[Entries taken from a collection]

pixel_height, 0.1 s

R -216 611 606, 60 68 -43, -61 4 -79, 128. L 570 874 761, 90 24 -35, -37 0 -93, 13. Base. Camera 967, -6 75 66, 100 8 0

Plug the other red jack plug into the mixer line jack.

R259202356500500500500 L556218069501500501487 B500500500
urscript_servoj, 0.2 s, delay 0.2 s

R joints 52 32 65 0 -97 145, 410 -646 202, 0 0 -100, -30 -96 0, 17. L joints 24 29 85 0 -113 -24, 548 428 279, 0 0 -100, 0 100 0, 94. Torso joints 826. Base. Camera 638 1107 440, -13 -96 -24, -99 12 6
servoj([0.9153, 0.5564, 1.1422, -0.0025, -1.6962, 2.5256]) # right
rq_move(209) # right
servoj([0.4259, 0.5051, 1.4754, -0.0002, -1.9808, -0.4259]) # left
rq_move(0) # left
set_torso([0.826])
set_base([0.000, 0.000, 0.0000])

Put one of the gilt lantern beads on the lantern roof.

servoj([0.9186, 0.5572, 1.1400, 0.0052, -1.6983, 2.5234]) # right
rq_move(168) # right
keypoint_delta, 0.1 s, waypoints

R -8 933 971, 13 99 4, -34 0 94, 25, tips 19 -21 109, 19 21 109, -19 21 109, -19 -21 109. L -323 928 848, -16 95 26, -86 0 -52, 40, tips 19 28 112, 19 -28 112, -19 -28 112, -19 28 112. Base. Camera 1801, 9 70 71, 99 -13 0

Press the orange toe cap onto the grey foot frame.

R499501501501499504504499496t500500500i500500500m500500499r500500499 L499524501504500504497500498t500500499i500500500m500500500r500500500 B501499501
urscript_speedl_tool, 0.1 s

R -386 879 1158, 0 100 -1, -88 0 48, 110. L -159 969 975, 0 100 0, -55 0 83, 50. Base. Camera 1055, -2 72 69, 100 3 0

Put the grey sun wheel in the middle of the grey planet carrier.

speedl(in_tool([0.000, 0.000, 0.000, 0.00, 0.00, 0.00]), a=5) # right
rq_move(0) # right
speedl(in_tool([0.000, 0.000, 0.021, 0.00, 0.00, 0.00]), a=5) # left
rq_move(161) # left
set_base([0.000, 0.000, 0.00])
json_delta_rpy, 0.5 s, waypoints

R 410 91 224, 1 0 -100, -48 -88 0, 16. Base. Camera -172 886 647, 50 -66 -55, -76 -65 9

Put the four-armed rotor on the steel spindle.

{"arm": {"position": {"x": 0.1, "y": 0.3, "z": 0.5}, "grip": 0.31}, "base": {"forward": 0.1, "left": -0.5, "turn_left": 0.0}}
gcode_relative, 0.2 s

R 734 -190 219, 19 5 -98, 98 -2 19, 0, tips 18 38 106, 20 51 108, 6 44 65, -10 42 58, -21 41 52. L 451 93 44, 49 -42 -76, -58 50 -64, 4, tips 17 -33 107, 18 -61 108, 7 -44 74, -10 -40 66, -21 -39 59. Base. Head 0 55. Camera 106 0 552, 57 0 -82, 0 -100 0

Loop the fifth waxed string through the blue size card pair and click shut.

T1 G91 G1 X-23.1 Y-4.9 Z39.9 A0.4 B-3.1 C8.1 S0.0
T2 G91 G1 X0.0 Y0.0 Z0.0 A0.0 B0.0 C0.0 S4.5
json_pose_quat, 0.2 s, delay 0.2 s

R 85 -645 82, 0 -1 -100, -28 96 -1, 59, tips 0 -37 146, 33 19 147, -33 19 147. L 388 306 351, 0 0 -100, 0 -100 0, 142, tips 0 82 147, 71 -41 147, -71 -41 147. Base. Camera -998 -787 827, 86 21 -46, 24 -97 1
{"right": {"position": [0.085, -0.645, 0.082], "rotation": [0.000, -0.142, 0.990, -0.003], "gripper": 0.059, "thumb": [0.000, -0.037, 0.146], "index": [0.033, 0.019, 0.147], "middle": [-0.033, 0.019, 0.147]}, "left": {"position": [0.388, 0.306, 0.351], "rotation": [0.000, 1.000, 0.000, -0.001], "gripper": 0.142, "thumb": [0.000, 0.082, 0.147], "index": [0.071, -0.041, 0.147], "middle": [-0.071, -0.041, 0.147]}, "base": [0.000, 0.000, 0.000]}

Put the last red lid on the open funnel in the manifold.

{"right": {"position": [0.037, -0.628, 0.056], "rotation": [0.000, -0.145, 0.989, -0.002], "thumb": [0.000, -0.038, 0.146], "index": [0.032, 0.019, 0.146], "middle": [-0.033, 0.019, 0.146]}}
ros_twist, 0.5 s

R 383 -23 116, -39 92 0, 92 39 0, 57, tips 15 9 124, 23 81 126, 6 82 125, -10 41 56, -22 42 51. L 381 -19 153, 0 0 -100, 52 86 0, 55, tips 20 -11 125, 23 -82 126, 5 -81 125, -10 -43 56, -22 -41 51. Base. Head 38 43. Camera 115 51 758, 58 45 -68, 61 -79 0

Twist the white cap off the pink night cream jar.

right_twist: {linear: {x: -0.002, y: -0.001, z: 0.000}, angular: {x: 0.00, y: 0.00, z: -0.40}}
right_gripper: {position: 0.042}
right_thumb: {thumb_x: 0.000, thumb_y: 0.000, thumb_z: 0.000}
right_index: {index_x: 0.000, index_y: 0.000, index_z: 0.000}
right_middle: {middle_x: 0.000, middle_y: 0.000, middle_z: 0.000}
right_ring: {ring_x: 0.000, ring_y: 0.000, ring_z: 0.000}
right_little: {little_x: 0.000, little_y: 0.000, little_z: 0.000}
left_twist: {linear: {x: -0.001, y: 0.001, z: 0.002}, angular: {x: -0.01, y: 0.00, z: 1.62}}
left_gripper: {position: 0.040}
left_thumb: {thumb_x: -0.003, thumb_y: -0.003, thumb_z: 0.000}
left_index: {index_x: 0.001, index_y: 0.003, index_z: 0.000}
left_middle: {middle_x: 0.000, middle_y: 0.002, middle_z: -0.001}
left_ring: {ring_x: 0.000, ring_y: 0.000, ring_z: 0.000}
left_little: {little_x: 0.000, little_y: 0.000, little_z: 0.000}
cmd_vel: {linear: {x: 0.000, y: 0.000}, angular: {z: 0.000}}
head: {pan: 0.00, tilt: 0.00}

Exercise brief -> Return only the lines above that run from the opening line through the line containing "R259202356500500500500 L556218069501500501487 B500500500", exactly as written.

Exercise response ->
pixel_height, 0.1 s

R -216 611 606, 60 68 -43, -61 4 -79, 128. L 570 874 761, 90 24 -35, -37 0 -93, 13. Base. Camera 967, -6 75 66, 100 8 0

Plug the other red jack plug into the mixer line jack.

R259202356500500500500 L556218069501500501487 B500500500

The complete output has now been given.